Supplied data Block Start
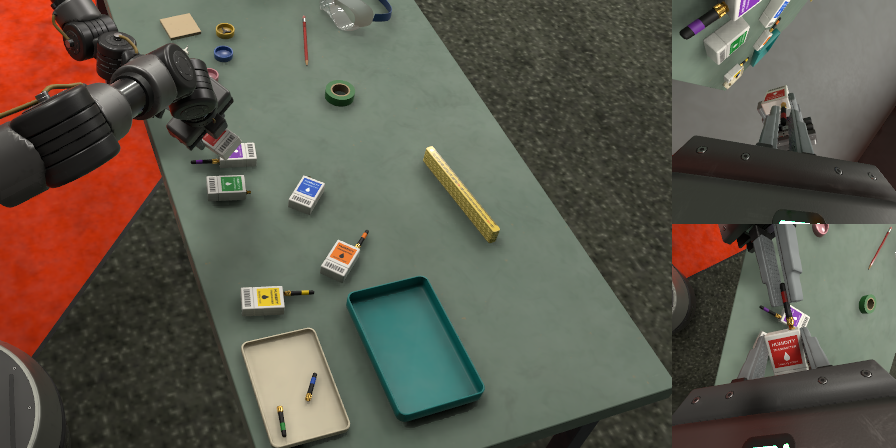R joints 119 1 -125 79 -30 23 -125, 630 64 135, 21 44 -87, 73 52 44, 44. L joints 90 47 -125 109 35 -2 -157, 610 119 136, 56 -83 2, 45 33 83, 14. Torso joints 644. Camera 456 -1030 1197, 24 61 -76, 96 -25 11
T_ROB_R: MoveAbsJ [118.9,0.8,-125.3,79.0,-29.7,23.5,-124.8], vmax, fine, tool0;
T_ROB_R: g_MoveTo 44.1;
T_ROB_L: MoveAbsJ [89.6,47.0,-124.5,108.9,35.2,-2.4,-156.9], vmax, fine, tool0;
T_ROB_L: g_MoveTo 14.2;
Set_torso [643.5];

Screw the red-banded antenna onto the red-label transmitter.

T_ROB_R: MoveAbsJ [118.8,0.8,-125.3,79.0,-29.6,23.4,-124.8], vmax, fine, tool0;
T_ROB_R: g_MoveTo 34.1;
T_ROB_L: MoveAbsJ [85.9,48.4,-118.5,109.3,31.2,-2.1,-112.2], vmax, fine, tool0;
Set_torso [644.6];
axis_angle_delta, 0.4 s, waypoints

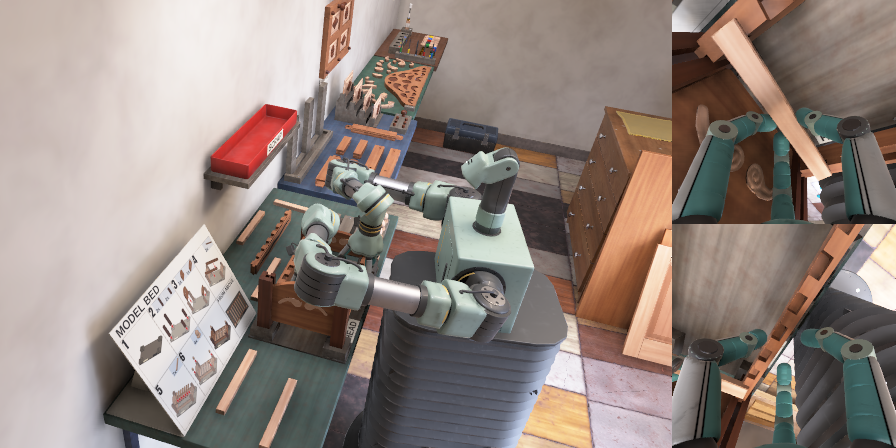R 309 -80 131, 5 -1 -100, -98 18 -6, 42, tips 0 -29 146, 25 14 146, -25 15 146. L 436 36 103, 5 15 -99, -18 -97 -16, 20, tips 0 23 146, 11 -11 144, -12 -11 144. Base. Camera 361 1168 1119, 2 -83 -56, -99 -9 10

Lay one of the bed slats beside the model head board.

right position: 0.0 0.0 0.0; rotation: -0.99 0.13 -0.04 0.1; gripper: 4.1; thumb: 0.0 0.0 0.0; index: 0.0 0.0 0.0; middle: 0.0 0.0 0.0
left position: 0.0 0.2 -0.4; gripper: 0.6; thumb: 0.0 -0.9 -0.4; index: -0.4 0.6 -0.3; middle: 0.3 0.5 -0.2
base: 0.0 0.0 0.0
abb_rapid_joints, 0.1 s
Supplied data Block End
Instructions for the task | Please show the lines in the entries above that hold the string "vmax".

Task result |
T_ROB_R: MoveAbsJ [118.9,0.8,-125.3,79.0,-29.7,23.5,-124.8], vmax, fine, tool0;
T_ROB_L: MoveAbsJ [89.6,47.0,-124.5,108.9,35.2,-2.4,-156.9], vmax, fine, tool0;
T_ROB_R: MoveAbsJ [118.8,0.8,-125.3,79.0,-29.6,23.4,-124.8], vmax, fine, tool0;
T_ROB_L: MoveAbsJ [85.9,48.4,-118.5,109.3,31.2,-2.1,-112.2], vmax, fine, tool0;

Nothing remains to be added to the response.